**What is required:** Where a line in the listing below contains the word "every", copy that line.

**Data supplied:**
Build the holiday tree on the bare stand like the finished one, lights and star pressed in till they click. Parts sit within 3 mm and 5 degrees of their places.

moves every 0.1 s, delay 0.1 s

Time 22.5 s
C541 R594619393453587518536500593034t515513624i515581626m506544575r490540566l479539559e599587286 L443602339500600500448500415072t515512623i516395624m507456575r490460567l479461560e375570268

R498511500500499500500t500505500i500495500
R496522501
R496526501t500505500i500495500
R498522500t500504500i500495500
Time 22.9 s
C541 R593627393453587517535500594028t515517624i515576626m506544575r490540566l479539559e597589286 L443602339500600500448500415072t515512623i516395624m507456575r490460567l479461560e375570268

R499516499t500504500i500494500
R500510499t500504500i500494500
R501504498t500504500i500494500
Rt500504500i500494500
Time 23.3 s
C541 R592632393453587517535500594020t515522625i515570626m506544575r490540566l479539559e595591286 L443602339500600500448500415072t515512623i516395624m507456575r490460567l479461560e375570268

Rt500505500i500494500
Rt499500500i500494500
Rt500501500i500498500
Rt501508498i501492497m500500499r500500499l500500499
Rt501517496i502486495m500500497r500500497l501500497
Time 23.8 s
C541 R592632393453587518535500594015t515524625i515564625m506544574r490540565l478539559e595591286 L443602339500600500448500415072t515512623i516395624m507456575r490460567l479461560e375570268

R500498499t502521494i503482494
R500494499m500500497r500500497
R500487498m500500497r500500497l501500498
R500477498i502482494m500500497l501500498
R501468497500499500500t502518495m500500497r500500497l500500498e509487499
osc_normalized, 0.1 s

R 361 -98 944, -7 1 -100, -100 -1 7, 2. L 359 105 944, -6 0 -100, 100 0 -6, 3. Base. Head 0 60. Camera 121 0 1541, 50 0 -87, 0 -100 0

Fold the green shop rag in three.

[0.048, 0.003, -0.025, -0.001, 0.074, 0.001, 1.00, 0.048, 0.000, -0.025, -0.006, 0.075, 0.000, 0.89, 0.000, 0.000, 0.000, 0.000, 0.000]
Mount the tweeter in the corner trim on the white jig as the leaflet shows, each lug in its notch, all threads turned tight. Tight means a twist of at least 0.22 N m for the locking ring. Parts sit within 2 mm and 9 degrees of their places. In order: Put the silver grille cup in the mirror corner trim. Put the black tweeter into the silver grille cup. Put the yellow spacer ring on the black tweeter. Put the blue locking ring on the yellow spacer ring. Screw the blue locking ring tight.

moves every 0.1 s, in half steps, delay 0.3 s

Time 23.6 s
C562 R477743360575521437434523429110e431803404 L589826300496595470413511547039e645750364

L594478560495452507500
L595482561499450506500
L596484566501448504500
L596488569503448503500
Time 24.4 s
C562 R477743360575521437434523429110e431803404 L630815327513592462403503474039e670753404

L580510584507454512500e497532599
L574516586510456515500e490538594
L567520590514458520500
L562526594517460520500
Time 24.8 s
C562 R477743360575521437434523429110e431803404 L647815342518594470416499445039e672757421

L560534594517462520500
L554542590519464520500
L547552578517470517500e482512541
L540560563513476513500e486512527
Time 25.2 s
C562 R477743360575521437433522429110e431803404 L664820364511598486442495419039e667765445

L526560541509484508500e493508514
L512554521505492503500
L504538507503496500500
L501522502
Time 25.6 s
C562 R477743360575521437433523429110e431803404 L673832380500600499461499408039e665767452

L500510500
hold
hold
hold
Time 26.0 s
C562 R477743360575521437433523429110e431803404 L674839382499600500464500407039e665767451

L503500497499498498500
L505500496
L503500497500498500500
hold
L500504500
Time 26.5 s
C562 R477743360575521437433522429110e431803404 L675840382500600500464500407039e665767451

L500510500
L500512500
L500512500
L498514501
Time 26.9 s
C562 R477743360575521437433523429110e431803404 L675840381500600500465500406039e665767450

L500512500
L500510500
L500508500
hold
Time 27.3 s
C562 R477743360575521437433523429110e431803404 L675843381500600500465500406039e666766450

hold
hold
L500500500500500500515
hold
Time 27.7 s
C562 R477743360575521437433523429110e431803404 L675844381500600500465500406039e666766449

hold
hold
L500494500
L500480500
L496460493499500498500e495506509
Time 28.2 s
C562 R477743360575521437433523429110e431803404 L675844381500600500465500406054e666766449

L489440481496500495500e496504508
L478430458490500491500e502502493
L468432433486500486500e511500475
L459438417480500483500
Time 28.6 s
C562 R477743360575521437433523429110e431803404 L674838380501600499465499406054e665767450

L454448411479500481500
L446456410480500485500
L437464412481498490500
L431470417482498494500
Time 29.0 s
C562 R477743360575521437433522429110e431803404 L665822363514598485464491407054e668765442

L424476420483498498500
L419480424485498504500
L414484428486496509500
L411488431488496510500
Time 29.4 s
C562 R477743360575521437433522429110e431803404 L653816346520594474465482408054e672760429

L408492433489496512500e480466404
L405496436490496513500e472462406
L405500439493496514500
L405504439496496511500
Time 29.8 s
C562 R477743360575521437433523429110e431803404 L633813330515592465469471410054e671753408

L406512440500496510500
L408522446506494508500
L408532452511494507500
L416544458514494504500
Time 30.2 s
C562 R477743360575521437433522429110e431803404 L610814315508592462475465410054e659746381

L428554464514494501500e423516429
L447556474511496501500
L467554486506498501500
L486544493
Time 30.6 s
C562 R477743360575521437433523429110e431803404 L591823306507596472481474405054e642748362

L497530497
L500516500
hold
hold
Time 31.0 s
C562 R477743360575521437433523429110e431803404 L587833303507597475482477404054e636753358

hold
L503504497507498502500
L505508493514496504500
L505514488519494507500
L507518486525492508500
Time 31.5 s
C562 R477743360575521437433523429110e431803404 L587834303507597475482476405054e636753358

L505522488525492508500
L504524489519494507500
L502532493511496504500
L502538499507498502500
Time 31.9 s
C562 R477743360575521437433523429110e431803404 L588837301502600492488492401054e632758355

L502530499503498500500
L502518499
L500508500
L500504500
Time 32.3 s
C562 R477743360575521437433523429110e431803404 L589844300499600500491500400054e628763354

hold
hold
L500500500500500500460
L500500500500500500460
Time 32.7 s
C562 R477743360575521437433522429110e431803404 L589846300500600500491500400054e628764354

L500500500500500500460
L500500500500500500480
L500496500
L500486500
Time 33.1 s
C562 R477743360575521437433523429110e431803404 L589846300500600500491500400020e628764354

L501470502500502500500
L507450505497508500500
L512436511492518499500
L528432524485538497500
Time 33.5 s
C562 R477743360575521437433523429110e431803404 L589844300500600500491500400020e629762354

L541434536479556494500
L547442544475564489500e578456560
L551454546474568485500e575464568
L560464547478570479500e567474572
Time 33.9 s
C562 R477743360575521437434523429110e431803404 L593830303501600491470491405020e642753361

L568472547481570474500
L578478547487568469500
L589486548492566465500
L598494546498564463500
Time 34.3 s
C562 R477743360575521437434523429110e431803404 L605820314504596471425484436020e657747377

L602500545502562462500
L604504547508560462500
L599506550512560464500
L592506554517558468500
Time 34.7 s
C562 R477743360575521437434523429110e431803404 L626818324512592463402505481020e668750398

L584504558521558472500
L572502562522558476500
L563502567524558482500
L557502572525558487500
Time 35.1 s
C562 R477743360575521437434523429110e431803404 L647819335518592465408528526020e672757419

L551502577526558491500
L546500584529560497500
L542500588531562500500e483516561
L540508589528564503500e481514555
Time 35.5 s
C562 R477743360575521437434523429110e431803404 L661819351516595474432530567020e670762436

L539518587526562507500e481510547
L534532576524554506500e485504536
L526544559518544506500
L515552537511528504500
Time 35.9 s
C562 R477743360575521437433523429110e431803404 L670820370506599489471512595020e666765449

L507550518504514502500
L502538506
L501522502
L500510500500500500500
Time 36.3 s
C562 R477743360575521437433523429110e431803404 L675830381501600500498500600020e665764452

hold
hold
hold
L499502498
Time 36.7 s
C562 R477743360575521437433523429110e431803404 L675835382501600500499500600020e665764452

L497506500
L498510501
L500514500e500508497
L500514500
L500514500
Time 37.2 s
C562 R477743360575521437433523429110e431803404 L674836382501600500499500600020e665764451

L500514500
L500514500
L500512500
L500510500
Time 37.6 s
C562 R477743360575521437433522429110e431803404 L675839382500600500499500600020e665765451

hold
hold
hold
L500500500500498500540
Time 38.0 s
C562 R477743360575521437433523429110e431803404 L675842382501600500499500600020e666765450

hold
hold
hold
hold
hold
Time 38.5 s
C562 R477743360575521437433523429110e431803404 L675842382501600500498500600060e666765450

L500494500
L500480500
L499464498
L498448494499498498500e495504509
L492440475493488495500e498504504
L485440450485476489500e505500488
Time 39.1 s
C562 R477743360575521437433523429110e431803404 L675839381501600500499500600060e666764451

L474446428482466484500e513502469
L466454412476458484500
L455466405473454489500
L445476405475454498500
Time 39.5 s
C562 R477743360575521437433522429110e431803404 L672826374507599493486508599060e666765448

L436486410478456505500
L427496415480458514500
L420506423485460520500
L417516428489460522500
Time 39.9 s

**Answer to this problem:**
moves every 0.1 s, delay 0.1 s
moves every 0.1 s, in half steps, delay 0.3 s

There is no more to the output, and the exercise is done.